Ingersoll Rand (IR- $103.52) Mildly bullish near-term, which would turn more positive on a breakout of November highs at $105.18 which looks forthcoming in the days/weeks ahead. IR has been consolidating gains since early October, but has formed a Cup and Handle pattern in the last two months that favors owning the stock at current levels for an upcoming move back to new highs. Momentum has lessened in the last couple months on this churning of late, creating what's thought to be an excellent risk/reward for buying ahead of the upcoming move. Positioning long at current levels targets $110-$115 while downside should be capped at $99.64, an area that's a stop to current longs. Technically speaking, the first daily close up above $105.18 should constitute a chance to add to longs. On an intermediate-term basis, IR has been overbought since last year, but yet has not yet shown any real trend deterioration that warrants any concern.


United Continental Holdings, Inc (UAL-$96.70) Bullish, with this recent XAL breakout helping leaders like UAL to extend gains in a fashion that should allow additional outperformance to continue. Last week's breakout in the Transports was largely led by the Airlines which have shown some good relative strength with WTI Crude having pulled back sharply. UAL has been the top performing stock of any of the 20 members in the DJ Transportation Avg in the last 3 months, with gains of 10.29% YTD. The recent rally back above $90 was constructive in that it exceeded the highs of a giant consolidation pattern that had been ongoing for the stock over the last three years. While overbought on a monthly basis and beginning to show some negative momentum divergence, this stock is likely to show further strength in the month of December with near-term targets at $100, and then $105 before any slowdown. Minor weakness in the next week should prove buyable technically with only a pullback under $91.65 preventing this from climbing higher into year-end.

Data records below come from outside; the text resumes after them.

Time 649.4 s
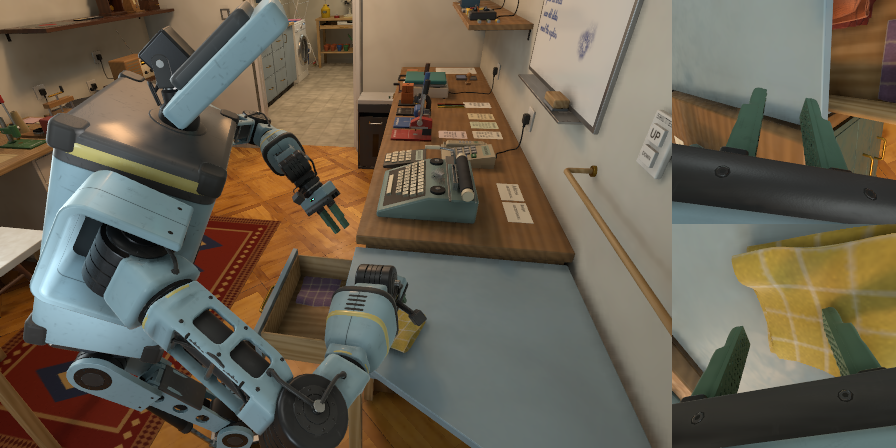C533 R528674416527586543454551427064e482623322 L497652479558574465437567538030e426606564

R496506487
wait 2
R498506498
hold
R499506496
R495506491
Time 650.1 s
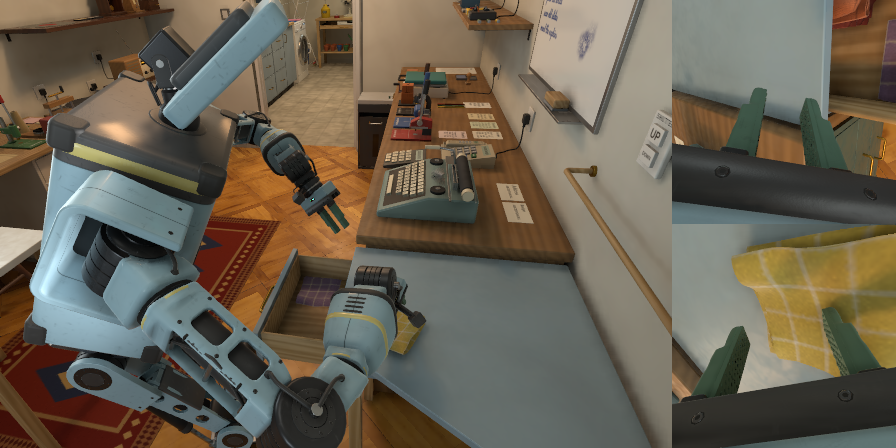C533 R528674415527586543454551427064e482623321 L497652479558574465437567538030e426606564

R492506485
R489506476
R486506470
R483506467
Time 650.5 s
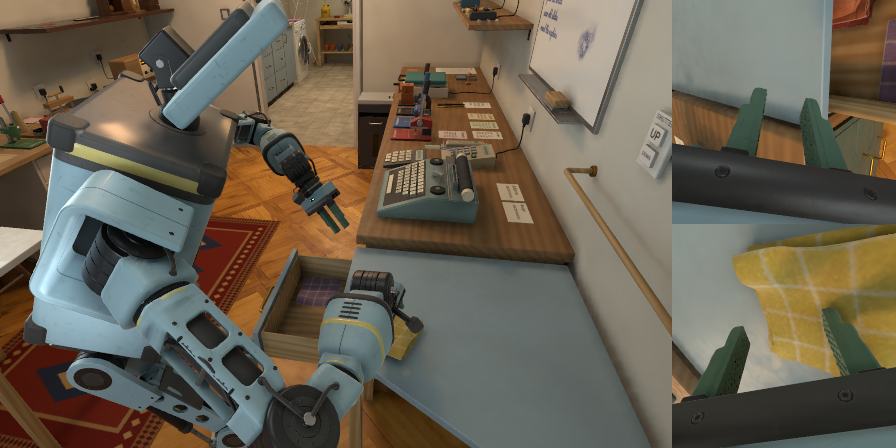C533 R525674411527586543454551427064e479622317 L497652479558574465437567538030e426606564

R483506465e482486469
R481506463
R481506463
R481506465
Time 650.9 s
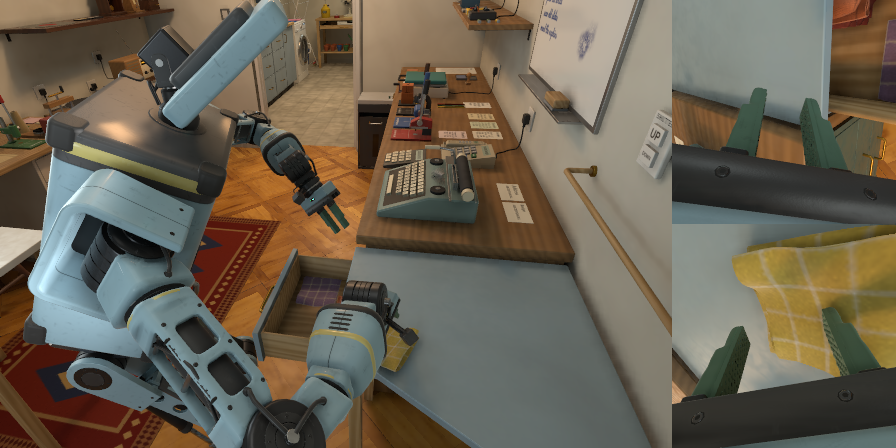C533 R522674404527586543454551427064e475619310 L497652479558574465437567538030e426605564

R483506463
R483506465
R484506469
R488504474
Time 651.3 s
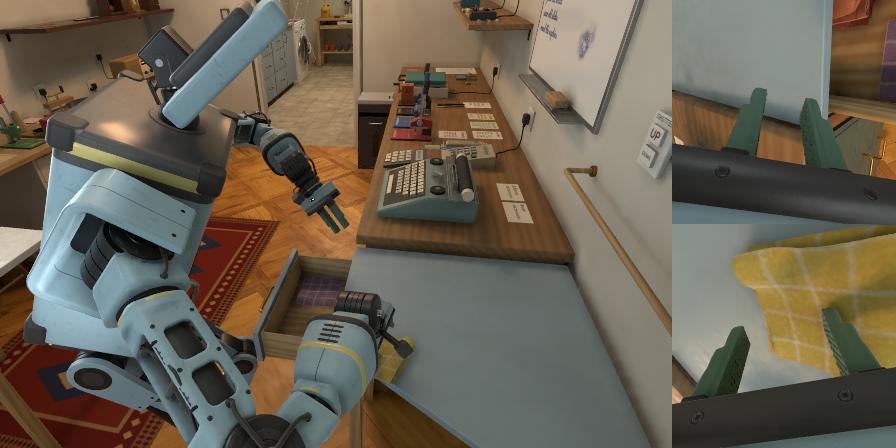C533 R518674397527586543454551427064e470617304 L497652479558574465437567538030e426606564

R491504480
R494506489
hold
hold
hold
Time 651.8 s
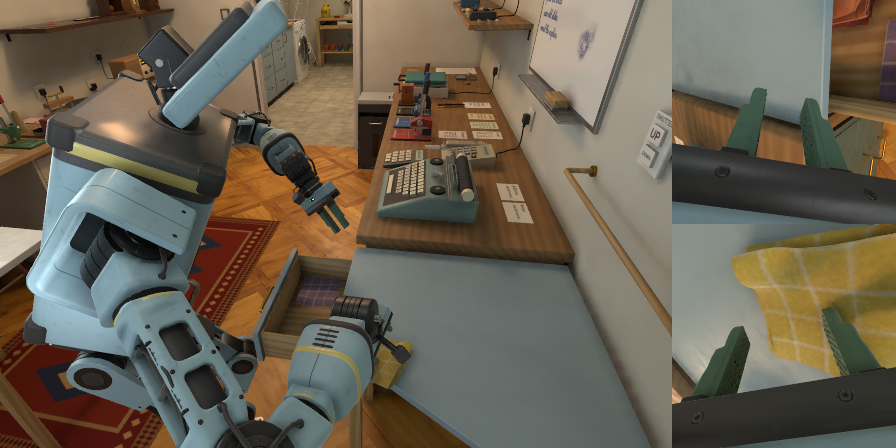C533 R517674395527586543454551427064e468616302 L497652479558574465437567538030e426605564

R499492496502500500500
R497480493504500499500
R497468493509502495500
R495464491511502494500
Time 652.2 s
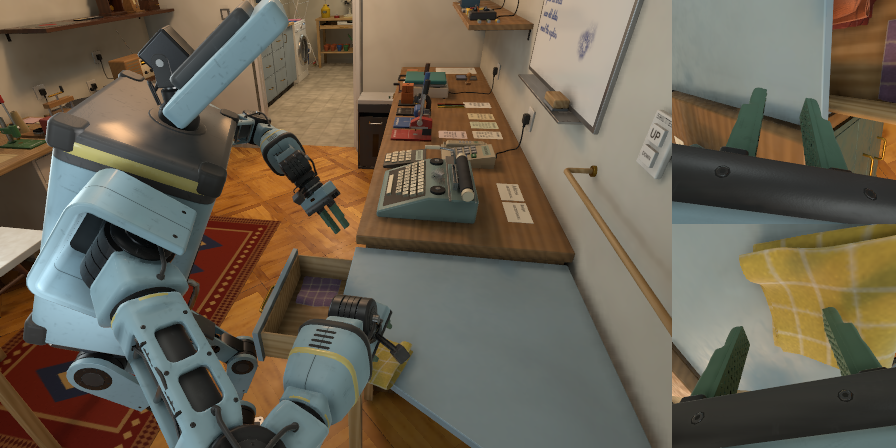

FedEx Corp (FDX- $229.00) Near-term bullish for a move to 245-250, but doubtful this gets back above November highs right away. The pattern in FDX has improved as of late last week with the ability of prices to have pushed up over $225 which effectively broke out of this near-term triangle. While the longer-term pattern is largely neutral and unconvincing since January's peak, the short-term prognosis looks attractive given the recent improvement in momentum and ability to turn back higher over $225. Movement up to $240-$250 looks likely in the weeks ahead as the Industrials complex starts to improve. If in the event this can get back over $259.25 from mid-September, that would improve its intermediate-term chances. For now, FDX is attractive technically for an above-average bounce into year end, and is likely to play catchup. Longs encouraged here technically, looking to buy any dips though with stops at $222.